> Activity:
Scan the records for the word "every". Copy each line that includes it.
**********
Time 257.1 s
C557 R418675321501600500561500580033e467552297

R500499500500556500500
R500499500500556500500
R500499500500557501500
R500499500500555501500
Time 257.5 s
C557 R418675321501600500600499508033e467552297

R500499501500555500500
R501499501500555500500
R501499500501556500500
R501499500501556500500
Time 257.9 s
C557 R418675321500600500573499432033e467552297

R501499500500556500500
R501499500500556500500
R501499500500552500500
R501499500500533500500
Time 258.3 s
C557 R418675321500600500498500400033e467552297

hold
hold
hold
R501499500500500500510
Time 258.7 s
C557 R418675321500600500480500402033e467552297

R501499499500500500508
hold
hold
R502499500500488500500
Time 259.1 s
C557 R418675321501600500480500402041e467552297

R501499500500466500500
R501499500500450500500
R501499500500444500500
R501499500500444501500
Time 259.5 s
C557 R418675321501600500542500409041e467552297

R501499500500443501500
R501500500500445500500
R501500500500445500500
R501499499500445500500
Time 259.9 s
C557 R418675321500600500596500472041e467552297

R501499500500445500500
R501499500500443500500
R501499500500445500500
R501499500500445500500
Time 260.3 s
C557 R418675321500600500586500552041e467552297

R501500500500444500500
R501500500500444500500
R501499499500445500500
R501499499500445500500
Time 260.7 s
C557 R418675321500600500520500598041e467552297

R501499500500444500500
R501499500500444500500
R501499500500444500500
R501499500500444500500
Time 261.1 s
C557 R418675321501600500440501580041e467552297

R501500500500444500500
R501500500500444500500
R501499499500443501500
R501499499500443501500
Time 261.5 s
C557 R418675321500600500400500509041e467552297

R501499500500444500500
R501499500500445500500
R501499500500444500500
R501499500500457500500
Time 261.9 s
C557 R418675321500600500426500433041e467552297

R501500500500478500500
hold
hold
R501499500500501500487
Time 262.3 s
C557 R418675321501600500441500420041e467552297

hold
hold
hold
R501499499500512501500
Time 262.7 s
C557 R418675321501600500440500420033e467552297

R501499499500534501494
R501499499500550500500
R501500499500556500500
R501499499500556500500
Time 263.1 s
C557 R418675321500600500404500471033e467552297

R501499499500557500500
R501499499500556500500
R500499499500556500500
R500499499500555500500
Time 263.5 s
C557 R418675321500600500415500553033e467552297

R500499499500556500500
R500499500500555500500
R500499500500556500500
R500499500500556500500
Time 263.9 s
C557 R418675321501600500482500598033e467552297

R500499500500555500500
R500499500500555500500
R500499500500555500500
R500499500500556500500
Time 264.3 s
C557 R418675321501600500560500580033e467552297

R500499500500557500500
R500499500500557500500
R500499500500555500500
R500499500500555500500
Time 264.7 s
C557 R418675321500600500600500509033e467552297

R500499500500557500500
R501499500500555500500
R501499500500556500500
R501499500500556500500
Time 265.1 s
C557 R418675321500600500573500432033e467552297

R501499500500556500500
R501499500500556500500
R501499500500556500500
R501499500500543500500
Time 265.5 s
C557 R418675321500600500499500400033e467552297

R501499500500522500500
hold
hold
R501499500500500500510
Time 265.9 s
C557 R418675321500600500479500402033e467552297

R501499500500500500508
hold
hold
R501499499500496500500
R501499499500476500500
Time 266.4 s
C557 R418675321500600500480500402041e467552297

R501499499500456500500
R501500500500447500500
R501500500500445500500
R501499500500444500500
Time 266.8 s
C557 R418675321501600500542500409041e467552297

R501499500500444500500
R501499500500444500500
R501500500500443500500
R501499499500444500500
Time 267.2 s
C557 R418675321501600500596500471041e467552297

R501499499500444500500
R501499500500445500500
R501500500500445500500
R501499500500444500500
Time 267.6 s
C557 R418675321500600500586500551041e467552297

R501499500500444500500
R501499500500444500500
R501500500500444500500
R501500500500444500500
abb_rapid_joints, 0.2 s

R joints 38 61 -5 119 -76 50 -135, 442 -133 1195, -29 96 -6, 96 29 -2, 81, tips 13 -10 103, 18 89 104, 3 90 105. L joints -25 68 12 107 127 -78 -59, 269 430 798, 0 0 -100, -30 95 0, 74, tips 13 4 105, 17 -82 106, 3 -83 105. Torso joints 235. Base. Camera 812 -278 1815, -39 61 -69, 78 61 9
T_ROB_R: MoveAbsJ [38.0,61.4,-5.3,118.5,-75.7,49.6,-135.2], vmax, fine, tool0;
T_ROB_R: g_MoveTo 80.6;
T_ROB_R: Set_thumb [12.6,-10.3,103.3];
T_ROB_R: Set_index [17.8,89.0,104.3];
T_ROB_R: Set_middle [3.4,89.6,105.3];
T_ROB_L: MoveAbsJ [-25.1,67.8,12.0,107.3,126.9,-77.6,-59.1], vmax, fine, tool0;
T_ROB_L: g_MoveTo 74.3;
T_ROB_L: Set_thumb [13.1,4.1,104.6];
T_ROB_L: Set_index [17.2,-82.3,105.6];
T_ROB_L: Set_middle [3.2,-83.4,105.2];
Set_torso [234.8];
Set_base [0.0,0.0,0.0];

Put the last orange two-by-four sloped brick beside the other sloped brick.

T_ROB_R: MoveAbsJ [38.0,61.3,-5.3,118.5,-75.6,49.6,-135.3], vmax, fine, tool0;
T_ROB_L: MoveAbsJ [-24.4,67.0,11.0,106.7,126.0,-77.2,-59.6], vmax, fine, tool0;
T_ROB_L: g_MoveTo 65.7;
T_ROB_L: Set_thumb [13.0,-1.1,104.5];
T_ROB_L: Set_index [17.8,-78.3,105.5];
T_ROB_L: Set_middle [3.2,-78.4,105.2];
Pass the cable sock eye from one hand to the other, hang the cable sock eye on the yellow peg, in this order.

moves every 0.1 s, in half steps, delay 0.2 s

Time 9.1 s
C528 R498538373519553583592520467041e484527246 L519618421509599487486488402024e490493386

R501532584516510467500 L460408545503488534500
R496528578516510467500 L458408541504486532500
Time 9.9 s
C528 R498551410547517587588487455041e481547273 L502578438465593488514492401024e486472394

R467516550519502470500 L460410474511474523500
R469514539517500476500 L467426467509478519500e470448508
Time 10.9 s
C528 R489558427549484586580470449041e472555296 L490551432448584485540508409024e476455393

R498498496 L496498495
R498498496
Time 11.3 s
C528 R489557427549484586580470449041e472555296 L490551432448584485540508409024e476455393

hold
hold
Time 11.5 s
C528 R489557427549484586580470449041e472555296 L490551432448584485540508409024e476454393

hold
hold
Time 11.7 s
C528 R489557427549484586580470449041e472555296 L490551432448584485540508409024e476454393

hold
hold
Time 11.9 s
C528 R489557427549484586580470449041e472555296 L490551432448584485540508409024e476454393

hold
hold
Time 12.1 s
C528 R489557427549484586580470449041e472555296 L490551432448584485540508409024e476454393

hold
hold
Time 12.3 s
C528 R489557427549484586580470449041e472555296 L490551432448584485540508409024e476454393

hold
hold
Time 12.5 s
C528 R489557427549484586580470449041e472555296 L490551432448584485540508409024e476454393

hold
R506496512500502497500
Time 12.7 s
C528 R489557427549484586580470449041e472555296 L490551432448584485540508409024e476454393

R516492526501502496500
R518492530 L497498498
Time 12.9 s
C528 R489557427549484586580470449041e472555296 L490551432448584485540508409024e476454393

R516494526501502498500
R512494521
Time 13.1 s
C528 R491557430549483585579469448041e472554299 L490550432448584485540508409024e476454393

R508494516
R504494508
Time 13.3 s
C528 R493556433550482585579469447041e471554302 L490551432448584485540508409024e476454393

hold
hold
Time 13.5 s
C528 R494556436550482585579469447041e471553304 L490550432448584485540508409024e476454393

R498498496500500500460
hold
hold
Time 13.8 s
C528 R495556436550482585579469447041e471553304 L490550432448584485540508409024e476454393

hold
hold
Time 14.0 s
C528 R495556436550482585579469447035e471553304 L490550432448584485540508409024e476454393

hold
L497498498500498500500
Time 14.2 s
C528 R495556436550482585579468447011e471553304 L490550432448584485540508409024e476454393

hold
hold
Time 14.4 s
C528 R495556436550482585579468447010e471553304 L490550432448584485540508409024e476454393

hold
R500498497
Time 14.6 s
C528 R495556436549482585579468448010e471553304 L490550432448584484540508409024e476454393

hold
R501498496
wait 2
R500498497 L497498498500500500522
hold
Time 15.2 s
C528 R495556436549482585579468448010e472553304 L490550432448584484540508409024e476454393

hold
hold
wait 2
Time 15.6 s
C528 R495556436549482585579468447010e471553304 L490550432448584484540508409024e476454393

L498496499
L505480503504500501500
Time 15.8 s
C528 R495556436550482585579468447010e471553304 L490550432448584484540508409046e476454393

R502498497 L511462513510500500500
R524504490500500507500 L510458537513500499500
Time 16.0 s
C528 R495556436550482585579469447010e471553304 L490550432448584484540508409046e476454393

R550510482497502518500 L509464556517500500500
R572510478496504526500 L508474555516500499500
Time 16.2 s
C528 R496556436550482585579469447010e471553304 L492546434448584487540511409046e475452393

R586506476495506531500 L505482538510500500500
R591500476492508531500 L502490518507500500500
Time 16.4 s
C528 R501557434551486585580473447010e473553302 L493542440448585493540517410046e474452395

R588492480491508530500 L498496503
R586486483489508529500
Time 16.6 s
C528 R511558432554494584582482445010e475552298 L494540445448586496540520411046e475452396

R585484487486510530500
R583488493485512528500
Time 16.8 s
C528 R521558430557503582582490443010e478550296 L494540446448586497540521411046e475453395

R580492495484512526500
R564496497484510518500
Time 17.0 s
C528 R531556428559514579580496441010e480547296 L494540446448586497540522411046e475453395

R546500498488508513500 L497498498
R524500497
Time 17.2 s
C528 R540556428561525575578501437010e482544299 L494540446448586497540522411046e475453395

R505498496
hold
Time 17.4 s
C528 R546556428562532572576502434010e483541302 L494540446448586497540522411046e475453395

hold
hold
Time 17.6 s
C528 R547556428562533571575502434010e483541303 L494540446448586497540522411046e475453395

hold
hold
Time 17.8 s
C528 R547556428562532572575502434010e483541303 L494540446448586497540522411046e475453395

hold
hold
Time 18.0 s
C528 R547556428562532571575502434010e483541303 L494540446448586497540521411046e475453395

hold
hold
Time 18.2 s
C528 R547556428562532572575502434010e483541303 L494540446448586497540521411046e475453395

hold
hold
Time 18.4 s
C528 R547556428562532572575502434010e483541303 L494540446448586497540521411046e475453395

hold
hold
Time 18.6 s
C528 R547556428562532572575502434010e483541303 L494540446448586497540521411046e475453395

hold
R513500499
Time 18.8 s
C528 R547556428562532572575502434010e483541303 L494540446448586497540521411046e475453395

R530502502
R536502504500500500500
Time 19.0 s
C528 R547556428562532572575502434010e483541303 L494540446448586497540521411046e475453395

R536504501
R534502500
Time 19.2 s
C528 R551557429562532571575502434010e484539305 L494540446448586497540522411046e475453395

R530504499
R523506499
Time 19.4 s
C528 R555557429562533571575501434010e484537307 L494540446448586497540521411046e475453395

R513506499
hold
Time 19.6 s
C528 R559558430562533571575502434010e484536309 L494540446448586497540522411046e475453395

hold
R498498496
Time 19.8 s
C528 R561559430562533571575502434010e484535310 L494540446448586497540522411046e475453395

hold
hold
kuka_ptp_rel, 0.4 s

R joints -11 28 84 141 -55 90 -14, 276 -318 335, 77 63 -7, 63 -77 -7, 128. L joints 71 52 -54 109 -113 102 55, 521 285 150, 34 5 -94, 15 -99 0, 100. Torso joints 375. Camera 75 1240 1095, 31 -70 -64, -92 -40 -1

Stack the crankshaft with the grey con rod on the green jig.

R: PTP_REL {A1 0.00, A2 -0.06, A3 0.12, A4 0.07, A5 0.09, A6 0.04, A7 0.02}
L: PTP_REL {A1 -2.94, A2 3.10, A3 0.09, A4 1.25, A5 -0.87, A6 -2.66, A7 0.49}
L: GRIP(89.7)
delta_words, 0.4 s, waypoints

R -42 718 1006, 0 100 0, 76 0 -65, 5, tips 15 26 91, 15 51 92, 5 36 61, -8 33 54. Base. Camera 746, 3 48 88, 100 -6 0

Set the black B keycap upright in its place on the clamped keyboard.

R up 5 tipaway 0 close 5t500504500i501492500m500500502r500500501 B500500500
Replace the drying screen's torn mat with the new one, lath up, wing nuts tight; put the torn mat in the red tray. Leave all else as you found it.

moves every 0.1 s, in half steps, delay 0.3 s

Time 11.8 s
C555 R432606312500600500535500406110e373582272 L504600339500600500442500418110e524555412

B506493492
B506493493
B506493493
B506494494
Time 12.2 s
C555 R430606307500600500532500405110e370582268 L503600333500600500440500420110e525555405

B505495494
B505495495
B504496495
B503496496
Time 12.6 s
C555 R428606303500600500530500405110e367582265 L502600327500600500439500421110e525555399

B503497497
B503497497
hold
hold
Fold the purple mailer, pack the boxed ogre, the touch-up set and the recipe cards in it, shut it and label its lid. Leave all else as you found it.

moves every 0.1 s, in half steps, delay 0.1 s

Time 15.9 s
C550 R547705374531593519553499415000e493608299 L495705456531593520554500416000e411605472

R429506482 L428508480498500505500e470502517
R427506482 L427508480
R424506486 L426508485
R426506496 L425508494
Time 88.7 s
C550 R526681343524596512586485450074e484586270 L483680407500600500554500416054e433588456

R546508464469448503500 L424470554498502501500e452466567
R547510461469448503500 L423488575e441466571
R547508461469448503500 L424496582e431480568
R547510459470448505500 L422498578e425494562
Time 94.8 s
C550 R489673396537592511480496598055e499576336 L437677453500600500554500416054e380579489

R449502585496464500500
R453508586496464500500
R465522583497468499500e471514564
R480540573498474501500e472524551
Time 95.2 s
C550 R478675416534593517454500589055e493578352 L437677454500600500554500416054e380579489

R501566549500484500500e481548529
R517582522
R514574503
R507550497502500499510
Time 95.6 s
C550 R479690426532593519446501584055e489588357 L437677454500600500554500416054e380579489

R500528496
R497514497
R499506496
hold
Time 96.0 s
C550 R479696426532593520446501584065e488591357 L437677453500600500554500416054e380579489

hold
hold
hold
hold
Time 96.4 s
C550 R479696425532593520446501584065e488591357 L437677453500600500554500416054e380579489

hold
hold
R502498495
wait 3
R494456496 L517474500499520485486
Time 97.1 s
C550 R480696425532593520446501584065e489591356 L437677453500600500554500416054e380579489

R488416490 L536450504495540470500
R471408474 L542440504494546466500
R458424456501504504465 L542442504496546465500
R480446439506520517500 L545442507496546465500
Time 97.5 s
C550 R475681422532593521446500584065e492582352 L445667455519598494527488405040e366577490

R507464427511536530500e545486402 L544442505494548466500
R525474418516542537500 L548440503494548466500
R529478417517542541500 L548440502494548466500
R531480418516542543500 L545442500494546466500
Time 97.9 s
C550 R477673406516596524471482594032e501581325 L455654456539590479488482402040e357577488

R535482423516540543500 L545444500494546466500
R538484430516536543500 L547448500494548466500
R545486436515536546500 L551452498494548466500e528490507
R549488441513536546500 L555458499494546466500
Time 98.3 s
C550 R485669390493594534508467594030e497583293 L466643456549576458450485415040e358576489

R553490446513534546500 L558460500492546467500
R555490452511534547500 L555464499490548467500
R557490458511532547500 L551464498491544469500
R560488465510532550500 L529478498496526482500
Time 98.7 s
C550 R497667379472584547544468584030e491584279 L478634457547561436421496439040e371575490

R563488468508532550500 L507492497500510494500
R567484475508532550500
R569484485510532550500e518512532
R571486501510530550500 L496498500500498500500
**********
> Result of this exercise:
moves every 0.1 s, in half steps, delay 0.2 s
moves every 0.1 s, in half steps, delay 0.3 s
moves every 0.1 s, in half steps, delay 0.1 s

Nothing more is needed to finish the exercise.